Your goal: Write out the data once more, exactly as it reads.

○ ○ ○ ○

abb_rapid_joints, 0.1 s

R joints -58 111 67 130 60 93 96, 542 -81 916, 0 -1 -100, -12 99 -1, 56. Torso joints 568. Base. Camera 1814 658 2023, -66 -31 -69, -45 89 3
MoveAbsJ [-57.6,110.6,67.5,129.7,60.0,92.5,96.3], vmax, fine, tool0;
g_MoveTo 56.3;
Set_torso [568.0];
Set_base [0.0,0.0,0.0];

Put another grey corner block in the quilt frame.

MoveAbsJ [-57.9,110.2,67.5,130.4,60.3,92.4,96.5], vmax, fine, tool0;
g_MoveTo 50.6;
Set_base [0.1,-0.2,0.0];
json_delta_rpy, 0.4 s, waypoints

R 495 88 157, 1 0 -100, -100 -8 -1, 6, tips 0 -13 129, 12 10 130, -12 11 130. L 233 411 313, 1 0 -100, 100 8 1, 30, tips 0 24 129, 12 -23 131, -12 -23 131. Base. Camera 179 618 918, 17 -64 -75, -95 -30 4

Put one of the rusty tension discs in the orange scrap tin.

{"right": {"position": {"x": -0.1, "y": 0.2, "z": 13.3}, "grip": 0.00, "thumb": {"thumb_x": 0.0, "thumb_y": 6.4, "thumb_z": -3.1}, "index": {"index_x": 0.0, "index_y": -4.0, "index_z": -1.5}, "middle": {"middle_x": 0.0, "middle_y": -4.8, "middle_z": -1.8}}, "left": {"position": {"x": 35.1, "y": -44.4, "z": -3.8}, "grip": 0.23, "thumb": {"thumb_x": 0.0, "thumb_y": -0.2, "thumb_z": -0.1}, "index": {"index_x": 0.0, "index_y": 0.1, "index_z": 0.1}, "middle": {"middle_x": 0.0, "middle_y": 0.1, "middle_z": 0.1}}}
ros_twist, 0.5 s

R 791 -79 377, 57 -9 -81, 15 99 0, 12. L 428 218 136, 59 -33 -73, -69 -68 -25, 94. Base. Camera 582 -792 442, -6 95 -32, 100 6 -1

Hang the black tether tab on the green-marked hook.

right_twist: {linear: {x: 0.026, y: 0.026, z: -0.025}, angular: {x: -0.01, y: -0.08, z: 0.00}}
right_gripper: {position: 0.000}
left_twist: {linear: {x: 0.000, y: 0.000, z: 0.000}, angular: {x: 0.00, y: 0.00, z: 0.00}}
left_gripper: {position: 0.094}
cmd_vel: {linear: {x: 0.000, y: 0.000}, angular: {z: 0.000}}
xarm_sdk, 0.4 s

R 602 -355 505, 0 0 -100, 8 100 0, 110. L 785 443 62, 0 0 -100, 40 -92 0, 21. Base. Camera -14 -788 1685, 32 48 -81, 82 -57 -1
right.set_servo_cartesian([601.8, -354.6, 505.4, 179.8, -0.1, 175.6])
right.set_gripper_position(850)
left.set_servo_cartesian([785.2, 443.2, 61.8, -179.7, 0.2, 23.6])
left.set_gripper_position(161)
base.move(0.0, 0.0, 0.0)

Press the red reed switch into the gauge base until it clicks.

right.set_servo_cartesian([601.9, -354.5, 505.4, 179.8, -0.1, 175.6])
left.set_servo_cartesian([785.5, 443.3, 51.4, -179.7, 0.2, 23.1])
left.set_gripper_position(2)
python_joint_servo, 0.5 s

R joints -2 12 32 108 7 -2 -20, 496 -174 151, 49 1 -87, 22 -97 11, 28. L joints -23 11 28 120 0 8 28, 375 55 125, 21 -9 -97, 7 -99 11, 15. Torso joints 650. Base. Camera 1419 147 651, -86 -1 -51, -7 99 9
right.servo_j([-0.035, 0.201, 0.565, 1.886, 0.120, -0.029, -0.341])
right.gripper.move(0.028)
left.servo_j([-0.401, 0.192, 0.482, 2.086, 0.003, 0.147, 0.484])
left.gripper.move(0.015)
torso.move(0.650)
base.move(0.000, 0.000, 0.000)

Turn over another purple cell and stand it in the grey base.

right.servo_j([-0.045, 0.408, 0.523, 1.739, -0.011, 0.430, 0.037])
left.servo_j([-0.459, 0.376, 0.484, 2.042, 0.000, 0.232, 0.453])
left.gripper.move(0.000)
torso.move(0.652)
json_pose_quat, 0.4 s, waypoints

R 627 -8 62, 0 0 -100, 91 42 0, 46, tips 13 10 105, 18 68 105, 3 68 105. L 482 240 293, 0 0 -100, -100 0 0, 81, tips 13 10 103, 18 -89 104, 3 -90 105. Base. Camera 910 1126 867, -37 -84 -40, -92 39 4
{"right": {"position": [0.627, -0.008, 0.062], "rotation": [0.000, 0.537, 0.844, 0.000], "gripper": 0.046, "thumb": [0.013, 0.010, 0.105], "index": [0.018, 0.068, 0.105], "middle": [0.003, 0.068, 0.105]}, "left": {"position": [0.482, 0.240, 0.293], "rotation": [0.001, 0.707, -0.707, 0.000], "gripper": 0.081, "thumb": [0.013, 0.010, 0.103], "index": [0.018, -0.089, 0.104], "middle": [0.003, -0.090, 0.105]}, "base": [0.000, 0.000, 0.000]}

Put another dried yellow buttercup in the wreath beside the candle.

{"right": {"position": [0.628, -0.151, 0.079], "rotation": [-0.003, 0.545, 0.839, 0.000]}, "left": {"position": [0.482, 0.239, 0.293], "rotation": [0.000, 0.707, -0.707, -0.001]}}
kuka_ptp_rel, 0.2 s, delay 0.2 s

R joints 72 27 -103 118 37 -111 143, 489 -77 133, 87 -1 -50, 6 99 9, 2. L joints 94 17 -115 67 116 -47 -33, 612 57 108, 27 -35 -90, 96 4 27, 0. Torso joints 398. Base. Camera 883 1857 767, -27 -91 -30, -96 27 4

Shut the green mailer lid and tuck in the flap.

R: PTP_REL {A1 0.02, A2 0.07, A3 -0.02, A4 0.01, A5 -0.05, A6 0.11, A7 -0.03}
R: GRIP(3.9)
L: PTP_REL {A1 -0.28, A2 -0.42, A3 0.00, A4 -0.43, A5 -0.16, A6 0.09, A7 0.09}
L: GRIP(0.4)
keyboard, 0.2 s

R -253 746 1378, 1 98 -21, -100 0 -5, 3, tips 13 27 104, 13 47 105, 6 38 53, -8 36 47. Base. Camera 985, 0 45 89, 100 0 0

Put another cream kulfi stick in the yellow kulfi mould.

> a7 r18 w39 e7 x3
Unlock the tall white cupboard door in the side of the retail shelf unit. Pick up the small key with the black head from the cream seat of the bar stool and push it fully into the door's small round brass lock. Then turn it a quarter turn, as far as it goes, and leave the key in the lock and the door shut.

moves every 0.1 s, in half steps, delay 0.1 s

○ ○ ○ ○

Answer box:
abb_rapid_joints, 0.1 s

R joints -58 111 67 130 60 93 96, 542 -81 916, 0 -1 -100, -12 99 -1, 56. Torso joints 568. Base. Camera 1814 658 2023, -66 -31 -69, -45 89 3
MoveAbsJ [-57.6,110.6,67.5,129.7,60.0,92.5,96.3], vmax, fine, tool0;
g_MoveTo 56.3;
Set_torso [568.0];
Set_base [0.0,0.0,0.0];

Put another grey corner block in the quilt frame.

MoveAbsJ [-57.9,110.2,67.5,130.4,60.3,92.4,96.5], vmax, fine, tool0;
g_MoveTo 50.6;
Set_base [0.1,-0.2,0.0];
json_delta_rpy, 0.4 s, waypoints

R 495 88 157, 1 0 -100, -100 -8 -1, 6, tips 0 -13 129, 12 10 130, -12 11 130. L 233 411 313, 1 0 -100, 100 8 1, 30, tips 0 24 129, 12 -23 131, -12 -23 131. Base. Camera 179 618 918, 17 -64 -75, -95 -30 4

Put one of the rusty tension discs in the orange scrap tin.

{"right": {"position": {"x": -0.1, "y": 0.2, "z": 13.3}, "grip": 0.00, "thumb": {"thumb_x": 0.0, "thumb_y": 6.4, "thumb_z": -3.1}, "index": {"index_x": 0.0, "index_y": -4.0, "index_z": -1.5}, "middle": {"middle_x": 0.0, "middle_y": -4.8, "middle_z": -1.8}}, "left": {"position": {"x": 35.1, "y": -44.4, "z": -3.8}, "grip": 0.23, "thumb": {"thumb_x": 0.0, "thumb_y": -0.2, "thumb_z": -0.1}, "index": {"index_x": 0.0, "index_y": 0.1, "index_z": 0.1}, "middle": {"middle_x": 0.0, "middle_y": 0.1, "middle_z": 0.1}}}
ros_twist, 0.5 s

R 791 -79 377, 57 -9 -81, 15 99 0, 12. L 428 218 136, 59 -33 -73, -69 -68 -25, 94. Base. Camera 582 -792 442, -6 95 -32, 100 6 -1

Hang the black tether tab on the green-marked hook.

right_twist: {linear: {x: 0.026, y: 0.026, z: -0.025}, angular: {x: -0.01, y: -0.08, z: 0.00}}
right_gripper: {position: 0.000}
left_twist: {linear: {x: 0.000, y: 0.000, z: 0.000}, angular: {x: 0.00, y: 0.00, z: 0.00}}
left_gripper: {position: 0.094}
cmd_vel: {linear: {x: 0.000, y: 0.000}, angular: {z: 0.000}}
xarm_sdk, 0.4 s

R 602 -355 505, 0 0 -100, 8 100 0, 110. L 785 443 62, 0 0 -100, 40 -92 0, 21. Base. Camera -14 -788 1685, 32 48 -81, 82 -57 -1
right.set_servo_cartesian([601.8, -354.6, 505.4, 179.8, -0.1, 175.6])
right.set_gripper_position(850)
left.set_servo_cartesian([785.2, 443.2, 61.8, -179.7, 0.2, 23.6])
left.set_gripper_position(161)
base.move(0.0, 0.0, 0.0)

Press the red reed switch into the gauge base until it clicks.

right.set_servo_cartesian([601.9, -354.5, 505.4, 179.8, -0.1, 175.6])
left.set_servo_cartesian([785.5, 443.3, 51.4, -179.7, 0.2, 23.1])
left.set_gripper_position(2)
python_joint_servo, 0.5 s

R joints -2 12 32 108 7 -2 -20, 496 -174 151, 49 1 -87, 22 -97 11, 28. L joints -23 11 28 120 0 8 28, 375 55 125, 21 -9 -97, 7 -99 11, 15. Torso joints 650. Base. Camera 1419 147 651, -86 -1 -51, -7 99 9
right.servo_j([-0.035, 0.201, 0.565, 1.886, 0.120, -0.029, -0.341])
right.gripper.move(0.028)
left.servo_j([-0.401, 0.192, 0.482, 2.086, 0.003, 0.147, 0.484])
left.gripper.move(0.015)
torso.move(0.650)
base.move(0.000, 0.000, 0.000)

Turn over another purple cell and stand it in the grey base.

right.servo_j([-0.045, 0.408, 0.523, 1.739, -0.011, 0.430, 0.037])
left.servo_j([-0.459, 0.376, 0.484, 2.042, 0.000, 0.232, 0.453])
left.gripper.move(0.000)
torso.move(0.652)
json_pose_quat, 0.4 s, waypoints

R 627 -8 62, 0 0 -100, 91 42 0, 46, tips 13 10 105, 18 68 105, 3 68 105. L 482 240 293, 0 0 -100, -100 0 0, 81, tips 13 10 103, 18 -89 104, 3 -90 105. Base. Camera 910 1126 867, -37 -84 -40, -92 39 4
{"right": {"position": [0.627, -0.008, 0.062], "rotation": [0.000, 0.537, 0.844, 0.000], "gripper": 0.046, "thumb": [0.013, 0.010, 0.105], "index": [0.018, 0.068, 0.105], "middle": [0.003, 0.068, 0.105]}, "left": {"position": [0.482, 0.240, 0.293], "rotation": [0.001, 0.707, -0.707, 0.000], "gripper": 0.081, "thumb": [0.013, 0.010, 0.103], "index": [0.018, -0.089, 0.104], "middle": [0.003, -0.090, 0.105]}, "base": [0.000, 0.000, 0.000]}

Put another dried yellow buttercup in the wreath beside the candle.

{"right": {"position": [0.628, -0.151, 0.079], "rotation": [-0.003, 0.545, 0.839, 0.000]}, "left": {"position": [0.482, 0.239, 0.293], "rotation": [0.000, 0.707, -0.707, -0.001]}}
kuka_ptp_rel, 0.2 s, delay 0.2 s

R joints 72 27 -103 118 37 -111 143, 489 -77 133, 87 -1 -50, 6 99 9, 2. L joints 94 17 -115 67 116 -47 -33, 612 57 108, 27 -35 -90, 96 4 27, 0. Torso joints 398. Base. Camera 883 1857 767, -27 -91 -30, -96 27 4

Shut the green mailer lid and tuck in the flap.

R: PTP_REL {A1 0.02, A2 0.07, A3 -0.02, A4 0.01, A5 -0.05, A6 0.11, A7 -0.03}
R: GRIP(3.9)
L: PTP_REL {A1 -0.28, A2 -0.42, A3 0.00, A4 -0.43, A5 -0.16, A6 0.09, A7 0.09}
L: GRIP(0.4)
keyboard, 0.2 s

R -253 746 1378, 1 98 -21, -100 0 -5, 3, tips 13 27 104, 13 47 105, 6 38 53, -8 36 47. Base. Camera 985, 0 45 89, 100 0 0

Put another cream kulfi stick in the yellow kulfi mould.

> a7 r18 w39 e7 x3
Unlock the tall white cupboard door in the side of the retail shelf unit. Pick up the small key with the black head from the cream seat of the bar stool and push it fully into the door's small round brass lock. Then turn it a quarter turn, as far as it goes, and leave the key in the lock and the door shut.

moves every 0.1 s, in half steps, delay 0.1 s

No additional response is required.